Shattered Lands: Five Partitions and the Making of Modern Asia. Sam Dalrymple. HarperCollins Publishers. Pages: 519. Price: INR 799.
For the past millennium, India has been the land of tragedies. Around a million died in the Great Partition of India. The scattered remnants are still being put together. All seems like a distant memory, and to many, it is nothing more than an unpleasant dream. Hundreds of romantic stories and poems centred around the event have been penned down. However, India goes on. Whether this is a curse or a blessing, it is for philosophers to think. But the fault lines have been exacerbating, and every effort in furthering a cohesive idea of nationhood is meeting Russian winters.

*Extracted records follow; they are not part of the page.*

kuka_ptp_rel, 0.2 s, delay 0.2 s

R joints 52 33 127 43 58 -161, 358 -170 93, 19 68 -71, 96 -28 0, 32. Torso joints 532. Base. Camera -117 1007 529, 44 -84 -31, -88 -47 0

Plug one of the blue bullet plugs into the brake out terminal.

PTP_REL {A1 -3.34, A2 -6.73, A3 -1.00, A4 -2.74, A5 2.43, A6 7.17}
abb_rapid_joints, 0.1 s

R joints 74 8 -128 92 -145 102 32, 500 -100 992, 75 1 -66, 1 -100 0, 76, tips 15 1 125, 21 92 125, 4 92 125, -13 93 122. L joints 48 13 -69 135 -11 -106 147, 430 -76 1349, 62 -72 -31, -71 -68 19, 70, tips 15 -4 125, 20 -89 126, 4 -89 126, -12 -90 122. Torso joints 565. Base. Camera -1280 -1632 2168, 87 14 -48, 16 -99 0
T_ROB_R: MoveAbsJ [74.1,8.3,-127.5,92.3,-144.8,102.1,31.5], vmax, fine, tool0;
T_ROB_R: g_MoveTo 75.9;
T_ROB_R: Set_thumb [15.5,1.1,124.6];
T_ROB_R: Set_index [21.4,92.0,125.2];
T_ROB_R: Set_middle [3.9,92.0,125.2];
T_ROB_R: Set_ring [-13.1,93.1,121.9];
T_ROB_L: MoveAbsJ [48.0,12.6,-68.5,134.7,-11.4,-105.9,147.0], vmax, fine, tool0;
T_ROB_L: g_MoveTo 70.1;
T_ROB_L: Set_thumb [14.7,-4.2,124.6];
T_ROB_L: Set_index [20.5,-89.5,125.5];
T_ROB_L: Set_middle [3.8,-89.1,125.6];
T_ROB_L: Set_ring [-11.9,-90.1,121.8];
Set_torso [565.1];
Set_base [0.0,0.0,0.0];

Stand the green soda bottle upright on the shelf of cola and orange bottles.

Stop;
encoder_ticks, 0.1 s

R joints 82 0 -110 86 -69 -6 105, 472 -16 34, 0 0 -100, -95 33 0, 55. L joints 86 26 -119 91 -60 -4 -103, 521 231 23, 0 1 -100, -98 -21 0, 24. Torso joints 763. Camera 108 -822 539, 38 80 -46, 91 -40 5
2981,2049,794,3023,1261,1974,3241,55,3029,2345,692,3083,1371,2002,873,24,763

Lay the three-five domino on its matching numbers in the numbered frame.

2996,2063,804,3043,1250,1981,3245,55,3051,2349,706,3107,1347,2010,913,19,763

To one, the idea of partition may take us back to the imagery of people helplessly crossing the borders, much before even Radcliffe would define them, Gandhi walking in Noakhali, Congress leaders delivering speeches, and Khushwant Singh's poignant Train to Pakistan. To some, ideas of partition may be blurred with the images of New Delhi rejoicing in the independence. However, it was not so parochially confined to the North-Western provinces of India. Sam Dalrymple's first is not just another, but a remarkable attempt at studying such fissures that caused not merely one but five partitions of India.
The Overture
The high noon of the British Raj saw princely states and provinces from Aden to the dense jungles of Southeast Asia subordinate to the Indian Empire. One may be astounded to hear that places like Abu Dhabi, Bahrain, Bhutan, were a part of the administration of the Indian Empire as late as the implementation of the Government of India Act, 1935. At the overture, we meet an exuberant ‘Simon's Seven Dwarfs’, reaching Bombay at the RMS Mooltan. Clement Attlee, the Labour prime minister at the time of Indian independence, was another such commissioner who was a “soggy nervous wreck” and “was so helplessly flabbergasted by the volley of questions that his hand began to shiver as he tried to light his pipe” (pp. 10-11).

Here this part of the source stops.